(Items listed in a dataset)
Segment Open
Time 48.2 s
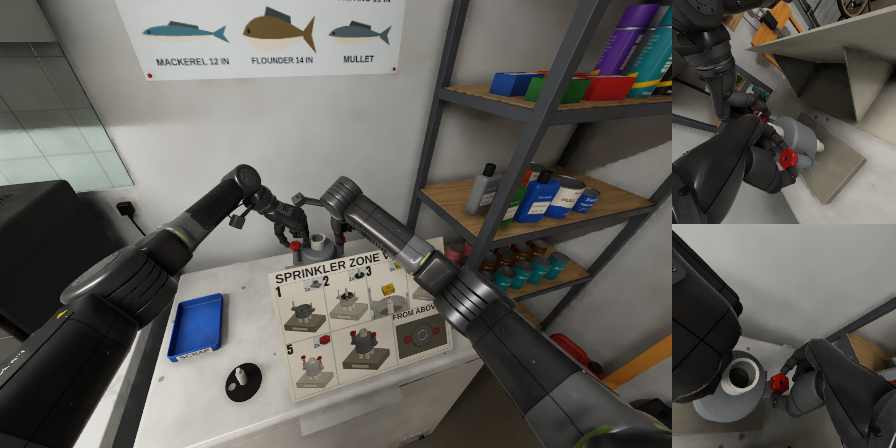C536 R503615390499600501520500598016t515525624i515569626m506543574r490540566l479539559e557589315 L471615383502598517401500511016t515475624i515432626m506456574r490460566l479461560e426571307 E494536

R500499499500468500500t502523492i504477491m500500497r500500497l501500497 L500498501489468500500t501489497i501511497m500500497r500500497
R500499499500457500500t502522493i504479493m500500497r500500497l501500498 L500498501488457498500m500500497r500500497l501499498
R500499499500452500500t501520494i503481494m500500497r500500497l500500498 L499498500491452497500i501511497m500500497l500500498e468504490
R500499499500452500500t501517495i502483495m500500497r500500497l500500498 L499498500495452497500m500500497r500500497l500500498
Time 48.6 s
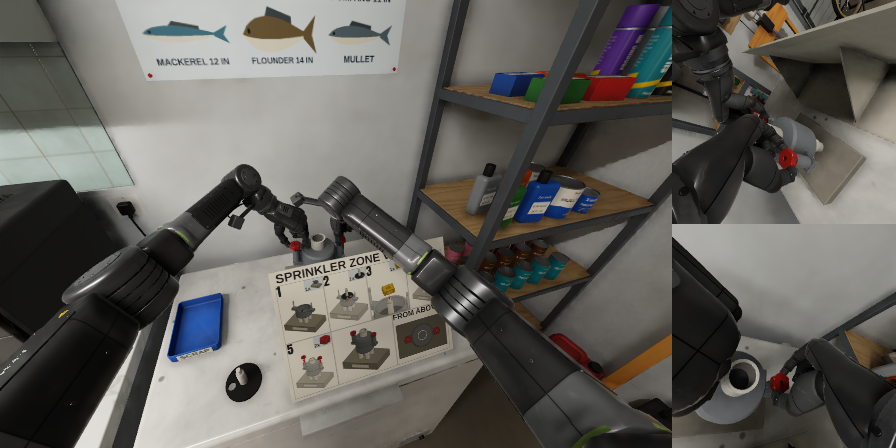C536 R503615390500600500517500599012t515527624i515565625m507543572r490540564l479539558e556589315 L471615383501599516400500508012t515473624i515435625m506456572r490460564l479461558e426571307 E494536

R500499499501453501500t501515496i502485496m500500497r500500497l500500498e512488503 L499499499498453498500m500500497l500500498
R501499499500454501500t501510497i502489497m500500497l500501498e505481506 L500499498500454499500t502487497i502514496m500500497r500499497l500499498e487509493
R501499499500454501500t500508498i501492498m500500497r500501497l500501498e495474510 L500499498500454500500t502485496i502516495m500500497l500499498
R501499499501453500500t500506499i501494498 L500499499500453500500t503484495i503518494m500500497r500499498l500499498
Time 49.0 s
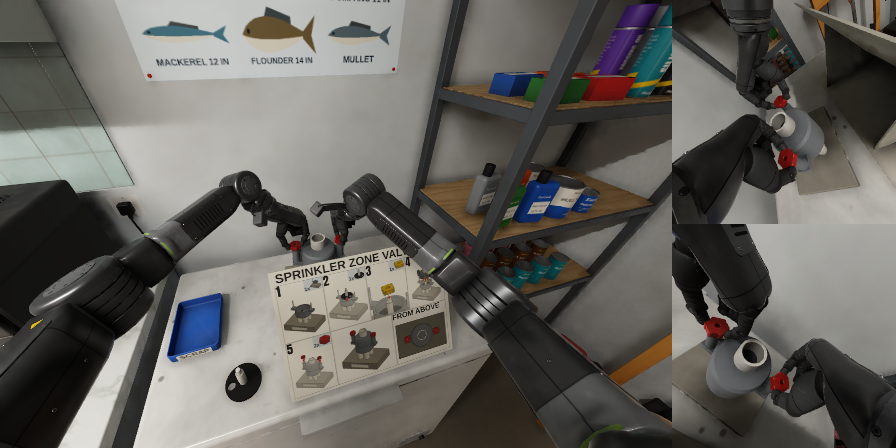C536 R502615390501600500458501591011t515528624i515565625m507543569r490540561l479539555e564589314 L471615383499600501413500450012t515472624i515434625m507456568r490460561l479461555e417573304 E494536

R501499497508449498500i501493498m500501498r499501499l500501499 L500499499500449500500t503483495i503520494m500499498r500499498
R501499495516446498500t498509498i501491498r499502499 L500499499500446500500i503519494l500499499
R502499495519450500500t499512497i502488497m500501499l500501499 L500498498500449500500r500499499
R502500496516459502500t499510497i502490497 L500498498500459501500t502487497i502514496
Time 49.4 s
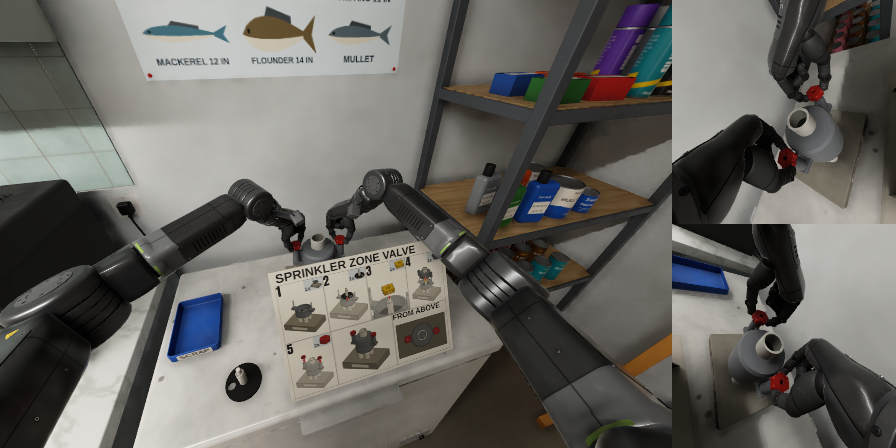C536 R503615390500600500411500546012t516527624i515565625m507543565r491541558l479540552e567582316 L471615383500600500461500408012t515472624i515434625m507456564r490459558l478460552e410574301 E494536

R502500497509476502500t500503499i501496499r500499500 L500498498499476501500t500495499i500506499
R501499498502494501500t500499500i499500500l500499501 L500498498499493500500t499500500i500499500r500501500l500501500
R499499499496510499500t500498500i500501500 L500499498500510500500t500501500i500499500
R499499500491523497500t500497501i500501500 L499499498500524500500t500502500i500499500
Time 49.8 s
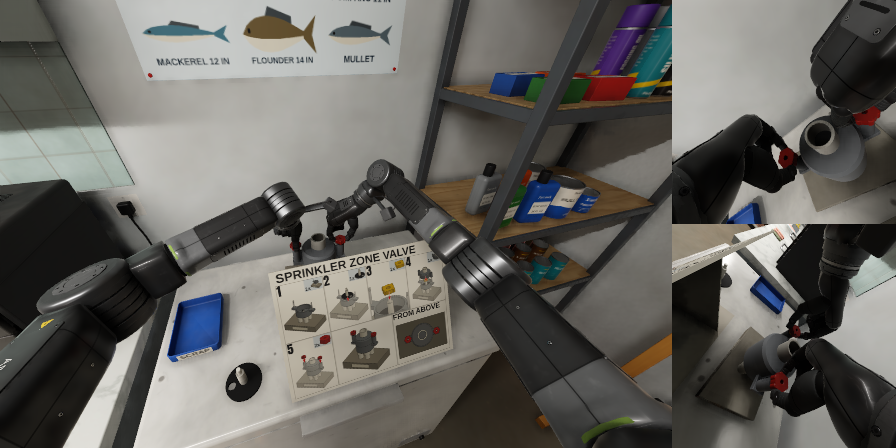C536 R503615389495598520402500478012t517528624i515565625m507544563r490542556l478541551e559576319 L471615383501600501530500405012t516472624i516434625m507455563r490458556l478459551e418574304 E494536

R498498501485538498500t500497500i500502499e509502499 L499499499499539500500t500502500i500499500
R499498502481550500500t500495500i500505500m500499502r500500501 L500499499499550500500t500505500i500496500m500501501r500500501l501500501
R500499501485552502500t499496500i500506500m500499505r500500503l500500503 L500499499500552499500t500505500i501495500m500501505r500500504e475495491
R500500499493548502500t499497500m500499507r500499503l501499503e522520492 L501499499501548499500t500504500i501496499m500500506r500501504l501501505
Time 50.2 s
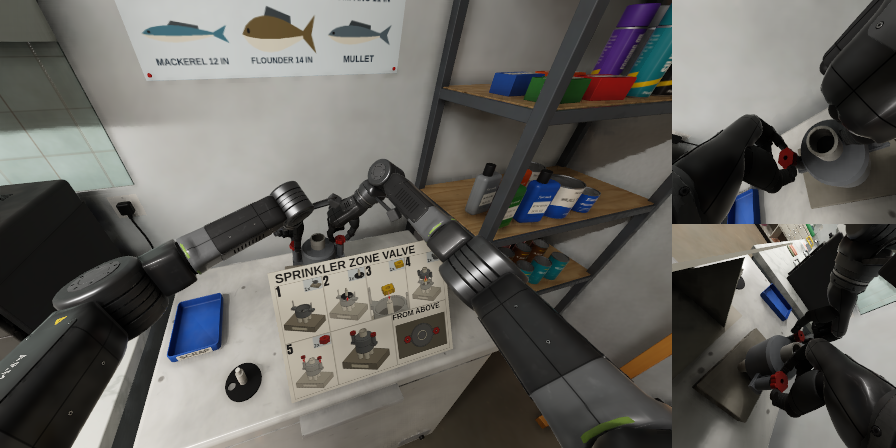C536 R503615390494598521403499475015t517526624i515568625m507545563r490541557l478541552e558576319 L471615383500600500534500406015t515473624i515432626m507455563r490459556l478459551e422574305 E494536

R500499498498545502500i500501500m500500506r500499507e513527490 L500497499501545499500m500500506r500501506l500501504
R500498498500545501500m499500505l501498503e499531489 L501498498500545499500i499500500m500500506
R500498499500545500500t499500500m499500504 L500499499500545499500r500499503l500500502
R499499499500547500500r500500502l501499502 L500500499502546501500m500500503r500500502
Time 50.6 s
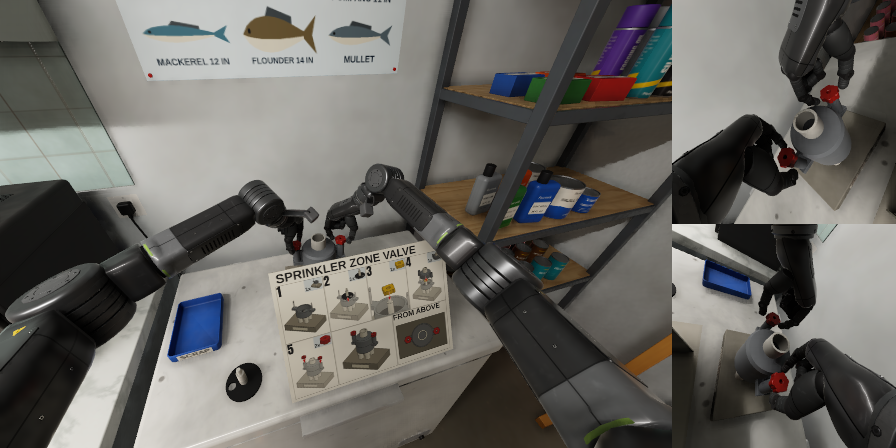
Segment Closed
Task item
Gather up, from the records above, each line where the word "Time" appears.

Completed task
Time 48.2 s
Time 48.6 s
Time 49.0 s
Time 49.4 s
Time 49.8 s
Time 50.2 s
Time 50.6 s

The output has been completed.